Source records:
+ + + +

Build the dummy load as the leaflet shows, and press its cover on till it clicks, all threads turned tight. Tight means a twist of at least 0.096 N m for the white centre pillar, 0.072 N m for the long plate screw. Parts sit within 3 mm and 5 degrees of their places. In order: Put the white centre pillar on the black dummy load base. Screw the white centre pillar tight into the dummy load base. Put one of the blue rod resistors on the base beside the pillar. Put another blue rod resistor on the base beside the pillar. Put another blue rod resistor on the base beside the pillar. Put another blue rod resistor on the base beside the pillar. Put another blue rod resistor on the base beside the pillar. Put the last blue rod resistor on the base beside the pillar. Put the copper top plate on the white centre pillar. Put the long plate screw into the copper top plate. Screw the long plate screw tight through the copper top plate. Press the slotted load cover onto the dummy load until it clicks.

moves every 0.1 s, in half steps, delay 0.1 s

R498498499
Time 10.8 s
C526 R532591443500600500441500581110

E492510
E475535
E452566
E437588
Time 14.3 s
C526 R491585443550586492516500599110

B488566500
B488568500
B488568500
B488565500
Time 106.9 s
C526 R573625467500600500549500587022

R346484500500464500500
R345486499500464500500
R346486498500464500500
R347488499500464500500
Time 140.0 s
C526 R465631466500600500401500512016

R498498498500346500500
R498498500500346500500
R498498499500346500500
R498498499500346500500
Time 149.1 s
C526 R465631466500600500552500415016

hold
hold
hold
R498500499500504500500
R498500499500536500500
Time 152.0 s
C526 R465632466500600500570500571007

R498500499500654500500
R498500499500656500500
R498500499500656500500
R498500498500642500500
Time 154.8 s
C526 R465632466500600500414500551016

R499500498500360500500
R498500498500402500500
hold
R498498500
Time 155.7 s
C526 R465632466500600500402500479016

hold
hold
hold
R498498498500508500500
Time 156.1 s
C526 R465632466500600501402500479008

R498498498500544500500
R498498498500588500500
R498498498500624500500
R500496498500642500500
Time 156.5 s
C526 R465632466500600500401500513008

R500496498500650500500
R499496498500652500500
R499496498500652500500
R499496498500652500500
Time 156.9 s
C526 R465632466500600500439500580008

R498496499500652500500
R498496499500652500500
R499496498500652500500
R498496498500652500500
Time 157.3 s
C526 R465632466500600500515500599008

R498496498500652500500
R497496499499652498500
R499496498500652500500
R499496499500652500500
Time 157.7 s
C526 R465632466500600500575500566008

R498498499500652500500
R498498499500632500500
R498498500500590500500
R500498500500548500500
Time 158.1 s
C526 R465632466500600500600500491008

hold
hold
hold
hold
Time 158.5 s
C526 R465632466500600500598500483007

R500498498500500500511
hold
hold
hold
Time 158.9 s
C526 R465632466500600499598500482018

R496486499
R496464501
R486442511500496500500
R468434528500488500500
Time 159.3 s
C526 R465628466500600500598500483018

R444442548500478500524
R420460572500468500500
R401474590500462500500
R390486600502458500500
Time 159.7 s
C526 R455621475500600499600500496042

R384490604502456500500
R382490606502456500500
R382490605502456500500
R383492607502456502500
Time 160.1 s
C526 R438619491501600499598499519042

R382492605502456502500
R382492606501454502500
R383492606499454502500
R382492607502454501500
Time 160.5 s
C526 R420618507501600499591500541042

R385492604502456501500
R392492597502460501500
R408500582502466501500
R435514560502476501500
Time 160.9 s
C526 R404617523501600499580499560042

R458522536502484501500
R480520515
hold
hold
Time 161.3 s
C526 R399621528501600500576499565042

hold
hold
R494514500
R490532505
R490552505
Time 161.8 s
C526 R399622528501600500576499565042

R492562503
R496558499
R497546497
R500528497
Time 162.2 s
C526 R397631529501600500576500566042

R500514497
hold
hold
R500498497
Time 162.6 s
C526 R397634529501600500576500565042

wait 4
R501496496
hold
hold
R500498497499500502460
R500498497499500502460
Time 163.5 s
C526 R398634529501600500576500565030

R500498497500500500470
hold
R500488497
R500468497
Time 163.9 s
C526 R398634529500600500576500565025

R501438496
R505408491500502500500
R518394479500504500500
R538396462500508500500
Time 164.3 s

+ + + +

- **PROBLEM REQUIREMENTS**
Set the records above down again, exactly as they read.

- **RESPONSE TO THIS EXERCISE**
Build the dummy load as the leaflet shows, and press its cover on till it clicks, all threads turned tight. Tight means a twist of at least 0.096 N m for the white centre pillar, 0.072 N m for the long plate screw. Parts sit within 3 mm and 5 degrees of their places. In order: Put the white centre pillar on the black dummy load base. Screw the white centre pillar tight into the dummy load base. Put one of the blue rod resistors on the base beside the pillar. Put another blue rod resistor on the base beside the pillar. Put another blue rod resistor on the base beside the pillar. Put another blue rod resistor on the base beside the pillar. Put another blue rod resistor on the base beside the pillar. Put the last blue rod resistor on the base beside the pillar. Put the copper top plate on the white centre pillar. Put the long plate screw into the copper top plate. Screw the long plate screw tight through the copper top plate. Press the slotted load cover onto the dummy load until it clicks.

moves every 0.1 s, in half steps, delay 0.1 s

R498498499
Time 10.8 s
C526 R532591443500600500441500581110

E492510
E475535
E452566
E437588
Time 14.3 s
C526 R491585443550586492516500599110

B488566500
B488568500
B488568500
B488565500
Time 106.9 s
C526 R573625467500600500549500587022

R346484500500464500500
R345486499500464500500
R346486498500464500500
R347488499500464500500
Time 140.0 s
C526 R465631466500600500401500512016

R498498498500346500500
R498498500500346500500
R498498499500346500500
R498498499500346500500
Time 149.1 s
C526 R465631466500600500552500415016

hold
hold
hold
R498500499500504500500
R498500499500536500500
Time 152.0 s
C526 R465632466500600500570500571007

R498500499500654500500
R498500499500656500500
R498500499500656500500
R498500498500642500500
Time 154.8 s
C526 R465632466500600500414500551016

R499500498500360500500
R498500498500402500500
hold
R498498500
Time 155.7 s
C526 R465632466500600500402500479016

hold
hold
hold
R498498498500508500500
Time 156.1 s
C526 R465632466500600501402500479008

R498498498500544500500
R498498498500588500500
R498498498500624500500
R500496498500642500500
Time 156.5 s
C526 R465632466500600500401500513008

R500496498500650500500
R499496498500652500500
R499496498500652500500
R499496498500652500500
Time 156.9 s
C526 R465632466500600500439500580008

R498496499500652500500
R498496499500652500500
R499496498500652500500
R498496498500652500500
Time 157.3 s
C526 R465632466500600500515500599008

R498496498500652500500
R497496499499652498500
R499496498500652500500
R499496499500652500500
Time 157.7 s
C526 R465632466500600500575500566008

R498498499500652500500
R498498499500632500500
R498498500500590500500
R500498500500548500500
Time 158.1 s
C526 R465632466500600500600500491008

hold
hold
hold
hold
Time 158.5 s
C526 R465632466500600500598500483007

R500498498500500500511
hold
hold
hold
Time 158.9 s
C526 R465632466500600499598500482018

R496486499
R496464501
R486442511500496500500
R468434528500488500500
Time 159.3 s
C526 R465628466500600500598500483018

R444442548500478500524
R420460572500468500500
R401474590500462500500
R390486600502458500500
Time 159.7 s
C526 R455621475500600499600500496042

R384490604502456500500
R382490606502456500500
R382490605502456500500
R383492607502456502500
Time 160.1 s
C526 R438619491501600499598499519042

R382492605502456502500
R382492606501454502500
R383492606499454502500
R382492607502454501500
Time 160.5 s
C526 R420618507501600499591500541042

R385492604502456501500
R392492597502460501500
R408500582502466501500
R435514560502476501500
Time 160.9 s
C526 R404617523501600499580499560042

R458522536502484501500
R480520515
hold
hold
Time 161.3 s
C526 R399621528501600500576499565042

hold
hold
R494514500
R490532505
R490552505
Time 161.8 s
C526 R399622528501600500576499565042

R492562503
R496558499
R497546497
R500528497
Time 162.2 s
C526 R397631529501600500576500566042

R500514497
hold
hold
R500498497
Time 162.6 s
C526 R397634529501600500576500565042

wait 4
R501496496
hold
hold
R500498497499500502460
R500498497499500502460
Time 163.5 s
C526 R398634529501600500576500565030

R500498497500500500470
hold
R500488497
R500468497
Time 163.9 s
C526 R398634529500600500576500565025

R501438496
R505408491500502500500
R518394479500504500500
R538396462500508500500
Time 164.3 s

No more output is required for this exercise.